The announcement was based on evidence of greater risk of reinfection six months after inoculation and due to the spread of the highly contagious Delta variant of coronavirus.
Here are the other key recent developments:
- Holidaymakers in Portugal will be required to show a negative Covid-19 test, a vaccination certificate or proof of recovery to stay in hotels or other holiday accommodation from Saturday, the government announced.
- Foreign tourists who are not vaccinated against Covid-19 will not be allowed to enter Canada for some time, with the government unwilling to jeopardise progress made on containing the virus, prime minister Justin Trudeau said.
- Olympic organisers decided to ban spectators from the Tokyo Games after Japan’s prime minister declared a state of emergency in the host city. Olympic minister, Tamayo Marukawa left open the possibility that some venues outside Tokyo could still have fans.
- Greece is to unveil plans to mandate vaccination for specific professional groups next week, the government said, after the country’s bio-ethics experts recommended compulsory shots for health workers and staff at elderly care facilities only “as a last resort measure” if efforts to encourage voluntary inoculation proved ineffective.
- Holidaymakers from England travelling to amber list countries will not have to quarantine on return if they are fully vaccinated, but Britons living overseas will not be able to prove their vaccine status if they have been jabbed abroad.
- Luxembourg’s prime minister Xavier Bettel left hospital today after treatment for Covid-19 and will resume work this week, officials said.

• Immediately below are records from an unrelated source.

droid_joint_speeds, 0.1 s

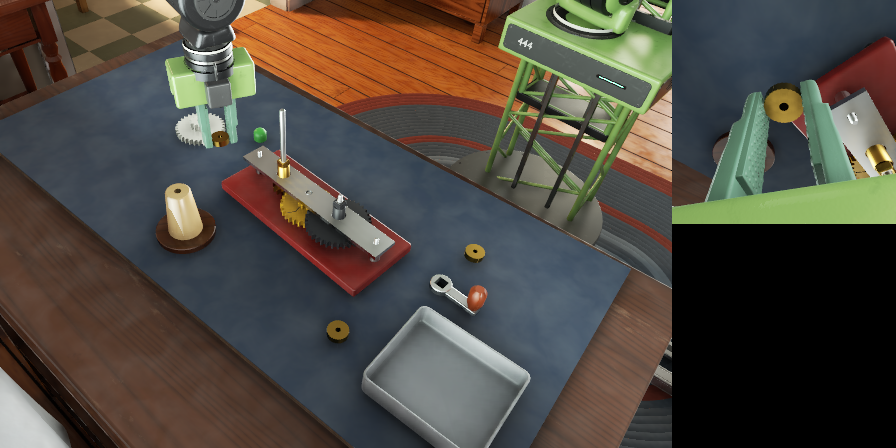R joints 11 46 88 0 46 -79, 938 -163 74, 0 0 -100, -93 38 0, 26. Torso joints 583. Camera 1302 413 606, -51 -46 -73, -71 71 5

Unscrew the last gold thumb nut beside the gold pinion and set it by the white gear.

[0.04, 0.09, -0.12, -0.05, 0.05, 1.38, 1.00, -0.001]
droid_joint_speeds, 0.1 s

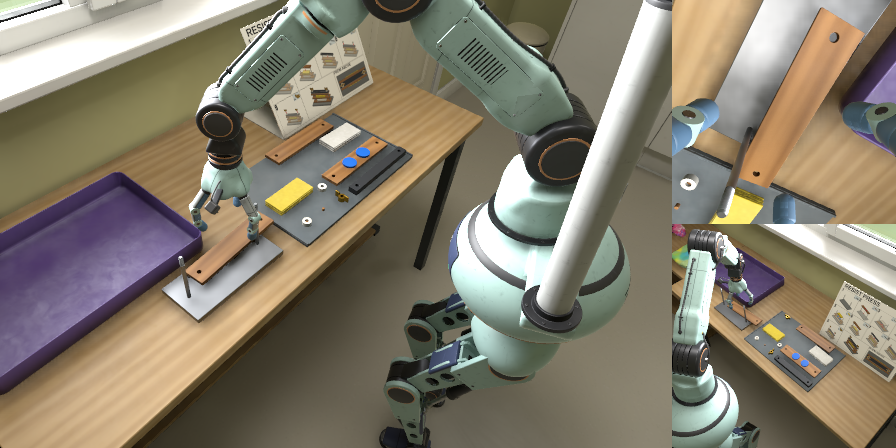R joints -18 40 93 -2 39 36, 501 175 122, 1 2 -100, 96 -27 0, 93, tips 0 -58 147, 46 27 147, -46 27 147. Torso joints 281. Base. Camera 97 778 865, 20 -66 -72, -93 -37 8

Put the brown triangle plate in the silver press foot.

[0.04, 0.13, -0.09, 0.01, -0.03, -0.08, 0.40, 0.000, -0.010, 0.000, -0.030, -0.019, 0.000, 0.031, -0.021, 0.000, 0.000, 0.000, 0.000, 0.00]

A statement from Bettel’s government said his condition had improved, allowing him to work from home. He had been admitted to hospital on Sunday.
- Pharmacies across Indonesia are running out of ivermectin, an oral treatment normally used to parasitic infections, AFP reported, after it was used widely and reportedly with success in India, Mexico, Bolivia, and elsewhere.
- A case brought by more than 500 families of Covid victims seeking a total of €100m in compensation from the Italian government has reached court, as the first hearing into continental Europe’s deadliest outbreak got under way in Rome.